Palac Bonerowski

Every mansion on the market square has its stories to tell. Amorous intrigues have been hatched, poets and pianists have weaved their magic, and during times of occupation, plans for national uprisings have been laid. The so-called Palac Bonerowski is one such place that's no stranger to drama. Former owners have included trusted allies of the crown, whilst more recently, one of Poland's most eccentric artistic patrons held court there.

In 2007, the palace was given a new lease of life when the whole edifice was opened as a luxury hotel. Painstaking renovation, both inside and out, has brought the place into the twenty-first century, whilst simultaneously conserving all sorts of wonders from times past. So exquisitely has the facade been spruced up, one imagines it hasn't looked this good in centuries.

Above: The Palac Bonerowski on Krakow's Market Square

The hotels that have made their home on Krakow's main square can be counted on one hand (a hand that's missing a few fingers to add a gothic touch). The Palac Bonerowski commands as fine a view onto the plaza as any, located right in the middle of the northern rim of the square.

Travellers can relax in the lap of luxury here, not simply as Krakow's top treasures are all at your fingertips, the hotel itself is perfectly appointed to suit modern tastes. Guests have half a dozen lavish apartments to choose from, and there are a good many singles and doubles too.

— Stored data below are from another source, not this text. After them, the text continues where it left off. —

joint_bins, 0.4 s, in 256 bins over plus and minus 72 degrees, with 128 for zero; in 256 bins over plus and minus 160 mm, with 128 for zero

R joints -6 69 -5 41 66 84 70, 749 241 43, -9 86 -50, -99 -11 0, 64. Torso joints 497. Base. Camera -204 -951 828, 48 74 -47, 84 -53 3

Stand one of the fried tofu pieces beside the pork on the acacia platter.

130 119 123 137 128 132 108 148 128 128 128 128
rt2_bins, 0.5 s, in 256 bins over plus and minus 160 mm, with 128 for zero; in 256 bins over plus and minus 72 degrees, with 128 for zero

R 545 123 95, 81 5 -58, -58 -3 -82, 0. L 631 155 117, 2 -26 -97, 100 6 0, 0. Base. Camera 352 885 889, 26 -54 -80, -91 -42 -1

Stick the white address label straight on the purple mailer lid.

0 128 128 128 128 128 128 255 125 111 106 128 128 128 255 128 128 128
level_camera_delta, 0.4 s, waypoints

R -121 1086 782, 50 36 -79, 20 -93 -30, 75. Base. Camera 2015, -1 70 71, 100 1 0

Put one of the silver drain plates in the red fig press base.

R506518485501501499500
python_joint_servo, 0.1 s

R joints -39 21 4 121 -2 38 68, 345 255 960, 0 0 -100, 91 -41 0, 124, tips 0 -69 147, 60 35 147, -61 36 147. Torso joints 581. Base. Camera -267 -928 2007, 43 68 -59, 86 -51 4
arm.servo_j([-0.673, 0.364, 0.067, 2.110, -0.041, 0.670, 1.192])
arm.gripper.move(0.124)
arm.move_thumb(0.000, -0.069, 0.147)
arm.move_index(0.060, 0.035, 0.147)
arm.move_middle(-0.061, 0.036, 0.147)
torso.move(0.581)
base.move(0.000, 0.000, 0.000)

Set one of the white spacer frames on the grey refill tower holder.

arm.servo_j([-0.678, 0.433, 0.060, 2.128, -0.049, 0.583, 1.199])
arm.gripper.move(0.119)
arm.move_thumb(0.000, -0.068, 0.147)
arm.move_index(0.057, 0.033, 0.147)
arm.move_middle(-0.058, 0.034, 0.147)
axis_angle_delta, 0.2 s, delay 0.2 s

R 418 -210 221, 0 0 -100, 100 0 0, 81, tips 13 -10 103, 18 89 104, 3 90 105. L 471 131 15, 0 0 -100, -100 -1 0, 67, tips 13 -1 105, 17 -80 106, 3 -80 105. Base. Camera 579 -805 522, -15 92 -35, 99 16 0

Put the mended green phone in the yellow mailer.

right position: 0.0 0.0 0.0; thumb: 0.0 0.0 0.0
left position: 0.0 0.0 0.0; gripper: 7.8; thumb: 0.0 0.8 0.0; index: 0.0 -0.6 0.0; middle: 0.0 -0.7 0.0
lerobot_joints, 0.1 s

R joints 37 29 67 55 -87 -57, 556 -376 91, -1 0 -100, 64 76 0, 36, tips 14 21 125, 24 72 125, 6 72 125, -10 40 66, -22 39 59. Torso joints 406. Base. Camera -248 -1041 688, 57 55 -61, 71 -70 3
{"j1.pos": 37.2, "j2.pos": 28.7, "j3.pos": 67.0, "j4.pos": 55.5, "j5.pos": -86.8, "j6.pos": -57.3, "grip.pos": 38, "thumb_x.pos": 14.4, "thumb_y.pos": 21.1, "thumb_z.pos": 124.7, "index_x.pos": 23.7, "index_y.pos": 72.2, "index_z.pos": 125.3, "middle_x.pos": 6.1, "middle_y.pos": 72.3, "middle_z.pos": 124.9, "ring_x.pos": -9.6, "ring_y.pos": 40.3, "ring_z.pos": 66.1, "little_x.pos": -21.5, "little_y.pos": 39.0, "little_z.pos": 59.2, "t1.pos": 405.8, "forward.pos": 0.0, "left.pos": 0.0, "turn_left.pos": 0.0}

Inside the hotel, delightful historical elements emerge at every corner. Seventeenth century murals have been uncovered in the halls, whilst coffered wooden ceilings from even earlier adorn the conference rooms. Down in the atmospheric medieval cellars, an enticing restaurant and bar await. There gastronauts can enjoy a banquet of Polish and Italian cuisine. As it goes, the palace has seen its fair share of banqueting. When Poland saved Vienna from the Ottoman invasion in 1683, victorious King and Commander Jan Sobieski celebrated in this very building.

The hotel in fact takes its name from the Boner family, a distinguished dynasty that owned the property during the sixteenth century. They were valued advisors to the king, eventually ennobled for their services to the crown. A hundred years ago, the flamboyant figure of Feliks 'Manggha' Jasienski had an apartment in the palace. Besides being amongst the greatest patrons of Polish art, he was head over heels in love with Japan. He liked nothing more than to parade around on his balcony, dressed in a vintage kimono. Some of the most colourful characters from Poland's fin-de-siecle dropped in on the eccentric collector. (Today, the collection is housed in the Manggha Museum).

All in all, Palac Bonerowski is an intriguing addition to Krakow's hotel scene. Well worth a try if you want to stay in the heart of the city.